From: Andrew J. Schorr
Subject: Re: How does gawk allocate memory for arrays?
Date: Mon, 30 May 2022 23:02:49 -0400
User-agent: Mutt/1.5.21 (2010-09-15)

On Mon, May 30, 2022 at 09:46:09PM -0500, Ed Morton wrote:
> That's what I suspected and I was asking out of curiosity if anyone know what
> that size was and if the expansion occurs in chunks that are the same size as
> the original or different sizes.

>From str_array.c:

/* grow_table --- grow a hash table */

static void
grow_table(NODE *symbol)
{
        BUCKET **old, **new;
        BUCKET *chain, *next;
        int i, j;
        unsigned long oldsize, newsize, k;
        unsigned long hash1;

        /*
         * This is an array of primes.
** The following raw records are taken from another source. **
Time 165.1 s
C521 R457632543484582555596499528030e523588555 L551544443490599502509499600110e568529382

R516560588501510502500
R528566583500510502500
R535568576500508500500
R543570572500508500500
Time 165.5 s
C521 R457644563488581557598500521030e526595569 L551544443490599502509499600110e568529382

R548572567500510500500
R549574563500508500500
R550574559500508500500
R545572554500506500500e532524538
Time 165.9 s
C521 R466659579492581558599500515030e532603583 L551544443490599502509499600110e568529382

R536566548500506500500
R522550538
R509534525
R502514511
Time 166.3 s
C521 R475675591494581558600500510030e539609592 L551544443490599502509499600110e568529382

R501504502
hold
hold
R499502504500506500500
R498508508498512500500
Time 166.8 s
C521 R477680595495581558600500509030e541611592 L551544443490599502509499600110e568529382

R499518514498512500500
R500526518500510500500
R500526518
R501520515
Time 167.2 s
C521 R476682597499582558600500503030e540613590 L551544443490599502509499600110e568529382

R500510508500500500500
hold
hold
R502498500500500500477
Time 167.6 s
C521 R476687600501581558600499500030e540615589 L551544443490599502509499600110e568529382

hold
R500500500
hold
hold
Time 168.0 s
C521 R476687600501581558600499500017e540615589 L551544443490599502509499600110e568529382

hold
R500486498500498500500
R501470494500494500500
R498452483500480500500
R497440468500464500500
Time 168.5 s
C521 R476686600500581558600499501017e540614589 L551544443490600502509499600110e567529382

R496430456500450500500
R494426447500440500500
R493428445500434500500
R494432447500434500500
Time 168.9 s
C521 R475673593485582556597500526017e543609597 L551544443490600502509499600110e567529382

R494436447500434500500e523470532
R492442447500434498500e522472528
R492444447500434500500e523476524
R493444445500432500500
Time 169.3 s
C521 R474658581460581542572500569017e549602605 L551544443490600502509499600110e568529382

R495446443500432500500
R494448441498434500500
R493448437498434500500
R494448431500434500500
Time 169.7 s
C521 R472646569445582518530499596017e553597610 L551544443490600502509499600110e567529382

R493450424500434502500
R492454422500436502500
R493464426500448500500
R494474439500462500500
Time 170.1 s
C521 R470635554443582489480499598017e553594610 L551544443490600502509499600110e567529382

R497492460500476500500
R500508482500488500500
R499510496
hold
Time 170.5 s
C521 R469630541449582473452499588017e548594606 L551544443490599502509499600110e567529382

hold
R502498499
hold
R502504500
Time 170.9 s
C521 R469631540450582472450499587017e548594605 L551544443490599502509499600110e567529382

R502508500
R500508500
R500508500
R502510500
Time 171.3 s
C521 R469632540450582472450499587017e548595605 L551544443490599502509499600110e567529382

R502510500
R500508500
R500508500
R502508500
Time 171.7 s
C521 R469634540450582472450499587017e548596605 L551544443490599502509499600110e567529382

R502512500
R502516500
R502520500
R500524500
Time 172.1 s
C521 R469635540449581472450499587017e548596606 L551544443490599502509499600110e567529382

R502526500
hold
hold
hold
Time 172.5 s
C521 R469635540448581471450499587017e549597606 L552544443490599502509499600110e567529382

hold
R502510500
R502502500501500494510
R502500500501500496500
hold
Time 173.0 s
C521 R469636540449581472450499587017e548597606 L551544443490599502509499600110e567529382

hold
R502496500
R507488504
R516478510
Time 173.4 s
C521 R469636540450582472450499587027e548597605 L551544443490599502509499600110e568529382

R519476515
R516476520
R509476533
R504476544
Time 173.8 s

We grow the table by an order of
         * magnitude each time (not just doubling) so that growing is a
         * rare operation. We expect, on average, that it won't happen
         * more than twice.  The final size is also chosen to be small
         * enough so that MS-DOG mallocs can handle it. When things are
         * very large (> 8K), we just double more or less, instead of
         * just jumping from 8K to 64K.
         */

        static const unsigned long sizes[] = {
                13, 127, 1021, 8191, 16381, 32749, 65497,
                131101, 262147, 524309, 1048583, 2097169,
                4194319, 8388617, 16777259, 33554467,
                67108879, 134217757, 268435459, 536870923,
                1073741827
        };

And int_array.c:grow_int_table appears to use the same sizes.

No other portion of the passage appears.